Snap Plunges, And There Goes Social Media’s Online Ad Biz

Investors know that the world doesn’t click for online advertisers right now. In a split second on Monday night, they grasped how dire the situation could be.

Nearly every major player in the sector reported a significant slowdown in ad revenue growth during the recent first-quarter earnings season. All but one actually overlooked Wall Street’s targets for that category. Then, in a surprise announcement, Snap Inc.,

SNAP -43.08%

Snapchat’s parent company, said in a filing Monday afternoon that adjusted revenue and earnings for the second quarter will be lower than the range the company expected a month ago.

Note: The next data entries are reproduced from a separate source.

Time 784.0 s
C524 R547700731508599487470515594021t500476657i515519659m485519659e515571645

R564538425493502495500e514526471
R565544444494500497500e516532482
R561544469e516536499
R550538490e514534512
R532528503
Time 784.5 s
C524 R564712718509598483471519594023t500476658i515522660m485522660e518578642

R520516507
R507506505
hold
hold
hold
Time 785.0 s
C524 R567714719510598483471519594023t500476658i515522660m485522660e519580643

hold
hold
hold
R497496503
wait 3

Snap’s online advertising business is a fraction of the size of Google, Facebook or even Amazon‘S

AMZN -3.21%

. Still, it’s an ominous note that sounds almost halfway through the second quarter from a company that has never issued a revenue warning before.

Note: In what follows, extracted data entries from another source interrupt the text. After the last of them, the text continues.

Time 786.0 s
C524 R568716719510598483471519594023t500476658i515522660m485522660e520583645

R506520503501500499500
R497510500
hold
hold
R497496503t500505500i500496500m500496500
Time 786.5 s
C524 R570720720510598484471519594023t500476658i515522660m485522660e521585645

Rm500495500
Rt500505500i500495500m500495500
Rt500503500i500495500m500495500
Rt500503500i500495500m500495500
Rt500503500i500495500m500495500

In a presentation at an investment conference that brought filings to a halt, Evan Spiegel, Snap CEO, said that “the macroeconomic environment has certainly deteriorated more and faster than we do. expectations.” He also noted that the company will be taking steps like “changing some of our hiring pace.” In an email to employees the same day, shared by sources, Mr. Spiegel added that managers at the company “have been asked to review spending to find cost savings.” additional”.

Shares of Snap fell 43% on Tuesday following Monday’s revelations. Facebook’s parent Meta platform fell 7% on Tuesday on the news, while shares of Pinterest fell 23%. Shares of Alphabet and Google’s parent Twitter fell 5%. Even Amazon, which is just beginning to reveal the size of an online advertising business that now generates nearly $33 billion in annual revenue, saw its stock drop 3% after the warning. by Snap.

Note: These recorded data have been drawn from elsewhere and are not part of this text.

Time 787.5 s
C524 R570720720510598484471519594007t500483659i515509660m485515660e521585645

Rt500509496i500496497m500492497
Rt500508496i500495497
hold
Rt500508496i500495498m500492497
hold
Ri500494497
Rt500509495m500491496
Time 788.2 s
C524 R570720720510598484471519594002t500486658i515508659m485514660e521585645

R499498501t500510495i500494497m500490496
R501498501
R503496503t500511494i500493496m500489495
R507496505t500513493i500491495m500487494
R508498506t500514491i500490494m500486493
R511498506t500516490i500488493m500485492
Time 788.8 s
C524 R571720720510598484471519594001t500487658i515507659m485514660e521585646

Just how bad is it out there? One of Spiegel’s only reassuring revelations is that sales are still growing year over year. Since the forecast for the second quarter is 20% to 25% growth, that leaves a lot of upside. Since it became a public company, Snap’s slowest quarterly growth on record was 17%, witnessed at the start of the Covid-19 pandemic in 2020. The lack of any concrete guidance New bodies show that things could be even worse than that — or at least they have the potential to be.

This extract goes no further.